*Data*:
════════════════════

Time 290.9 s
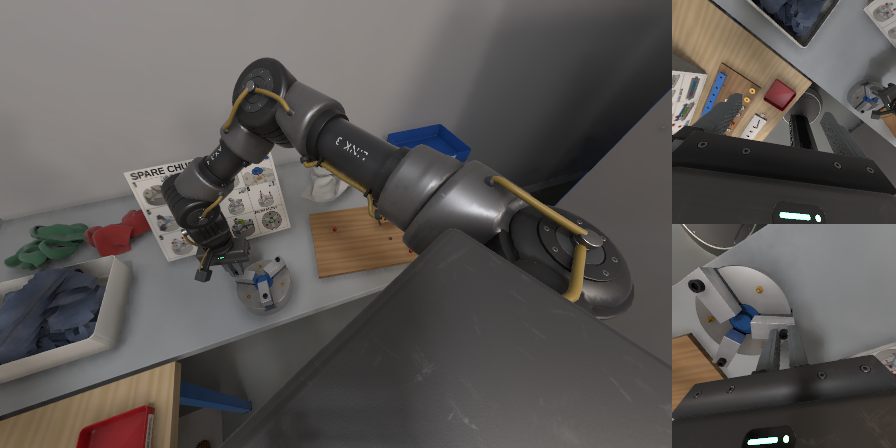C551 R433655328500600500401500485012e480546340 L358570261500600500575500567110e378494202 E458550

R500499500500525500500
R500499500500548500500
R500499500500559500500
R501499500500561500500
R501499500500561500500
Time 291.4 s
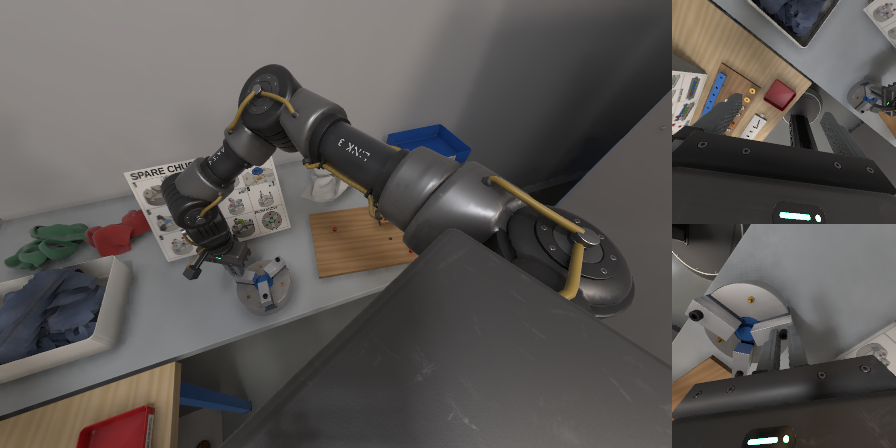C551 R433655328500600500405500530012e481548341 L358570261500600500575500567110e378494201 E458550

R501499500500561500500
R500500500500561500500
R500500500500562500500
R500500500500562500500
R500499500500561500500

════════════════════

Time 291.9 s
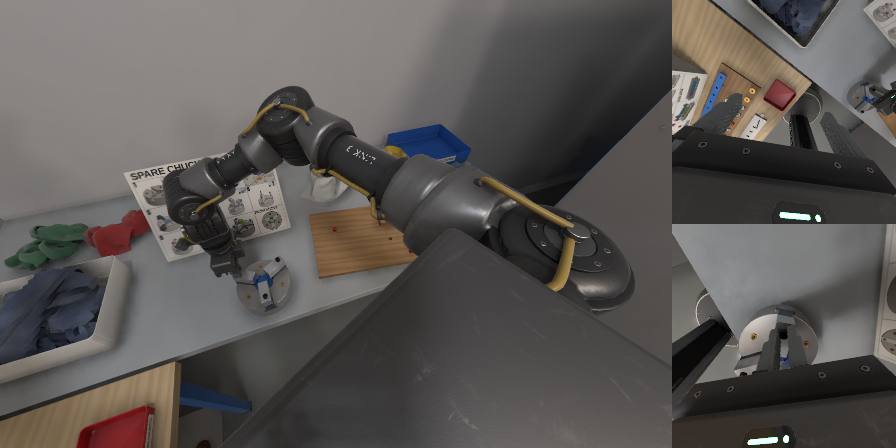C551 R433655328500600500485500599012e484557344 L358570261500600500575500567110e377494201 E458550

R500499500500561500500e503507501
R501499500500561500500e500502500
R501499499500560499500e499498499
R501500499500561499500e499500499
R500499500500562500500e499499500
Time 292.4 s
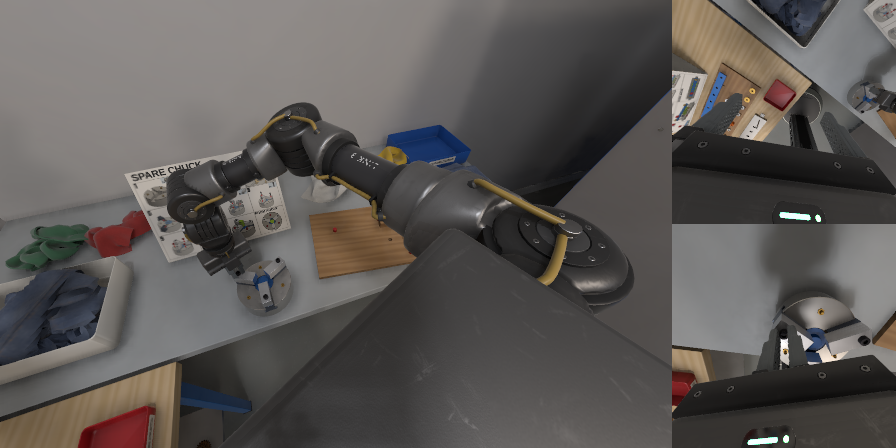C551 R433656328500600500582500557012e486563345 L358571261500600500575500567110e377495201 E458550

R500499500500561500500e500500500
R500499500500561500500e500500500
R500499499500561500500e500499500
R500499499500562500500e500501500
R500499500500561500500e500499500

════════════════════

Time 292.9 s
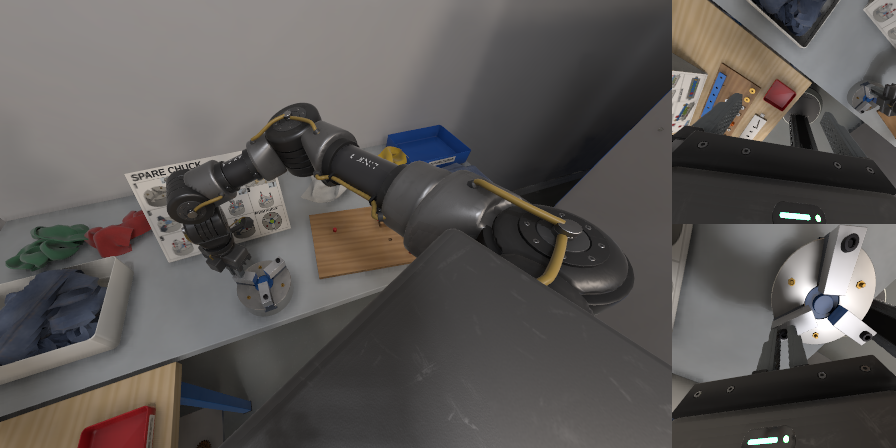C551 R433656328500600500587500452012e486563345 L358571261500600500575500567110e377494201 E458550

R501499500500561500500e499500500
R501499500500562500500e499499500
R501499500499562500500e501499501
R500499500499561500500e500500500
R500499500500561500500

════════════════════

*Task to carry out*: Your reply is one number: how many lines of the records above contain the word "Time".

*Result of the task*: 5